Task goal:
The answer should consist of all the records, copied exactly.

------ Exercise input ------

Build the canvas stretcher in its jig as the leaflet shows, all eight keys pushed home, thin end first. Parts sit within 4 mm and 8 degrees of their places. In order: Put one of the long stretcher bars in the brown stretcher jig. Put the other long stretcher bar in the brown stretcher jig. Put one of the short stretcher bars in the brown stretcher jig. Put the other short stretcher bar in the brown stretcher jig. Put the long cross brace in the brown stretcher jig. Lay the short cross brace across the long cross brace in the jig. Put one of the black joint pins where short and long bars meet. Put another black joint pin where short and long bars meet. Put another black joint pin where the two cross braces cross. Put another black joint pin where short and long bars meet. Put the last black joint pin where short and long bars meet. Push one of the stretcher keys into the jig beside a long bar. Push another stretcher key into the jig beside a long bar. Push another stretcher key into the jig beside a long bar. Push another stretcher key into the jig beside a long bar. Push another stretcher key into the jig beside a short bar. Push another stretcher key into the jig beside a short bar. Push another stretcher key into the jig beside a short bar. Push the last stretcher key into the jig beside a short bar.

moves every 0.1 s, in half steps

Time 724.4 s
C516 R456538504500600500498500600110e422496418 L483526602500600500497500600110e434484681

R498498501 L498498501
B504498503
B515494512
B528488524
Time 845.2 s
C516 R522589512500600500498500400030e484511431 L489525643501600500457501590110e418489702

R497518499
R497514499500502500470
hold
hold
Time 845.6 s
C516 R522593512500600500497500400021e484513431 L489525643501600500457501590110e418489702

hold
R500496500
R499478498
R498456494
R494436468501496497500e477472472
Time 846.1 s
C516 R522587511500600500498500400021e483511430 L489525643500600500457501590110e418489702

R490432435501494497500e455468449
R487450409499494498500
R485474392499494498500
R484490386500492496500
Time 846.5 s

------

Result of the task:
Build the canvas stretcher in its jig as the leaflet shows, all eight keys pushed home, thin end first. Parts sit within 4 mm and 8 degrees of their places. In order: Put one of the long stretcher bars in the brown stretcher jig. Put the other long stretcher bar in the brown stretcher jig. Put one of the short stretcher bars in the brown stretcher jig. Put the other short stretcher bar in the brown stretcher jig. Put the long cross brace in the brown stretcher jig. Lay the short cross brace across the long cross brace in the jig. Put one of the black joint pins where short and long bars meet. Put another black joint pin where short and long bars meet. Put another black joint pin where the two cross braces cross. Put another black joint pin where short and long bars meet. Put the last black joint pin where short and long bars meet. Push one of the stretcher keys into the jig beside a long bar. Push another stretcher key into the jig beside a long bar. Push another stretcher key into the jig beside a long bar. Push another stretcher key into the jig beside a long bar. Push another stretcher key into the jig beside a short bar. Push another stretcher key into the jig beside a short bar. Push another stretcher key into the jig beside a short bar. Push the last stretcher key into the jig beside a short bar.

moves every 0.1 s, in half steps

Time 724.4 s
C516 R456538504500600500498500600110e422496418 L483526602500600500497500600110e434484681

R498498501 L498498501
B504498503
B515494512
B528488524
Time 845.2 s
C516 R522589512500600500498500400030e484511431 L489525643501600500457501590110e418489702

R497518499
R497514499500502500470
hold
hold
Time 845.6 s
C516 R522593512500600500497500400021e484513431 L489525643501600500457501590110e418489702

hold
R500496500
R499478498
R498456494
R494436468501496497500e477472472
Time 846.1 s
C516 R522587511500600500498500400021e483511430 L489525643500600500457501590110e418489702

R490432435501494497500e455468449
R487450409499494498500
R485474392499494498500
R484490386500492496500
Time 846.5 s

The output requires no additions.